Some simple ionic compounds that we encounter almost every day include sodium chloride in our table salt, iron oxide rust, and even the sodium fluoride that is used as an additive in toothpaste and mouthwash to strengthen teeth.
This article comes directly from content in the video series Understanding the Periodic Table. Watch it now, on Wondrium.
Covalent Bonding
What happens when atoms of elements with similar, or even identical, valence shells encounter one another? Giving or receiving electrons is no longer such an attractive option.

Take the example of two fluorine atoms. Both atoms are itching to gain one more valence electron to complete their octet, but neither is willing to lose an electron to satisfy the other. This results in a situation in which the two fluorine atoms can only be satisfied if they share electrons. By overlapping their valence shells, each fluorine atom can be fooled into thinking that it has hold of an extra electron.
We call this type of bonding covalent bonding because it involves a sharing of valence electrons to satisfy each atom’s octet.
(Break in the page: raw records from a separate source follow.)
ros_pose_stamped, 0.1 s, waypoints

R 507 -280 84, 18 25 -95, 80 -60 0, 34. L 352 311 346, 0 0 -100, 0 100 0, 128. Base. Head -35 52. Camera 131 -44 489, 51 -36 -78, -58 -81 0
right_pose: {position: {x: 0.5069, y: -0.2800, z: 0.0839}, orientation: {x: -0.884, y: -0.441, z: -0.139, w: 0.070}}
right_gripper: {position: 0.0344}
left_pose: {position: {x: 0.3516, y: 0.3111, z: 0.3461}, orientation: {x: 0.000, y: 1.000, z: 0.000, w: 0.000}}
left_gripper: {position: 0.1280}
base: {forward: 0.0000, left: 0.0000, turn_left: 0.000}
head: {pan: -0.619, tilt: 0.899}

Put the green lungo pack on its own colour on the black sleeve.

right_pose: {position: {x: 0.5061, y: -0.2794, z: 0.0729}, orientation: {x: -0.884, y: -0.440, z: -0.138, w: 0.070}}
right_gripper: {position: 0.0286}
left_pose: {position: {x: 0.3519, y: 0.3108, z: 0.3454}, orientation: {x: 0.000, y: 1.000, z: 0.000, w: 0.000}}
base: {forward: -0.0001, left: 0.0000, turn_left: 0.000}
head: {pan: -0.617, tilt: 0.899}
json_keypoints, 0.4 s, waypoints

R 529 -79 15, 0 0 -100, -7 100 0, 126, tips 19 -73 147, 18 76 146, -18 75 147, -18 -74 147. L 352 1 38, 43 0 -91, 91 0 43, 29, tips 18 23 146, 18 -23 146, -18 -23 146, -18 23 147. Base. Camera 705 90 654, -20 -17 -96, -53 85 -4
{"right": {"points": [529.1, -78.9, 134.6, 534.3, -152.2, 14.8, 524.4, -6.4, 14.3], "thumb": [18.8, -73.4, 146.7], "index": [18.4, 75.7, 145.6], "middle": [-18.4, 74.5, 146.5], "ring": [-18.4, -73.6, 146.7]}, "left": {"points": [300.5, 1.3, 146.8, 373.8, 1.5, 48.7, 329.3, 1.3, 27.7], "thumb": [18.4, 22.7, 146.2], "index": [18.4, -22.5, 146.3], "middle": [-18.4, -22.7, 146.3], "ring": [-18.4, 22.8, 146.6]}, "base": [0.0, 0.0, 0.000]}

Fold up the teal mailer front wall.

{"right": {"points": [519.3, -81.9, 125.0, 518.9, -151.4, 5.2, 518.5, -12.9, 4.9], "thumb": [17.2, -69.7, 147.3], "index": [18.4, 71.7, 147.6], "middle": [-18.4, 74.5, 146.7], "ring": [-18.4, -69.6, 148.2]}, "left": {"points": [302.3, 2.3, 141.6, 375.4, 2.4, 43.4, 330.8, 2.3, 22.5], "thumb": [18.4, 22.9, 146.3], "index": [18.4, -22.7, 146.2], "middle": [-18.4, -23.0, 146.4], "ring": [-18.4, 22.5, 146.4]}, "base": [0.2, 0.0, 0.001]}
We see this form of chemical bonding mostly between nonmetals from the right side of the table. Covalent bonds hold together discrete molecules of elements like oxygen, nitrogen, chlorine, and bromine. Small molecules like these can be easily separated from one another to produce gas and liquid-phase nonmetal elements. In other cases, we find larger networks of covalently-bonded atoms, as we observe in the solid nonmetal elements sulfur and carbon.
Metallic Bonding
The third type of chemical bonding that we commonly see in nature is known as metallic bonding. Take the example of potassium atoms, which the periodic table predicts would have just a single valence electron. It is going to be difficult—in fact essentially impossible—for an atom of potassium to satisfy an octet sharing electrons with one other atom. They simply don’t have enough to consummate the arrangement.
However, when they combine with other metals, they can find a way to release their claim to their outermost electrons without actually becoming an ion! This is done through our third type of bonding—metallic bonding.
When a large matrix of metal atoms comes together, they can combine their valence shells into one enormous region of space called a valence band. This valence band can theoretically stretch on without limits, and it acts as a superhighway for valence electrons, which are free to move throughout the band. This, in effect, confuses the potassium atoms into thinking that they have lost their outermost electron.
Metallic bonding via one enormous valence band explains why metals are malleable , since rearranging a group of metal atoms does not disrupt the valence band that they enjoy.
And metallic bonding also explains why metals in general are good electrical conductors. When an electrical voltage is applied across a metal, the electrons involved in the metallic bond can flow toward the positive end, resulting in electrical current.
Common Questions about the Different Types of Chemical Bonding
There are three types of chemical bonds: ionic, covalent, and metallic. Ionic bonds are formed when a metal and a nonmetal interact by exchange of electrons; covalent bonds are formed when nonmetal atoms come together to share a few of their valence electrons; and metallic bonding happens when metals interact with one another.
Covalent bonding is a type of chemical bonding that occurs when atoms with similar valence shells interact with one another. In this chemical bonding, atoms share their valence electrons to reach the octet state. Covalent bonding often occurs between the nonmetals from the right side of the periodic table.
Some simple ionic compounds that we encounter almost every day include sodium chloride in our table salt, iron oxide rust, and even the sodium fluoride that is used as an additive in toothpaste and mouthwash to strengthen teeth.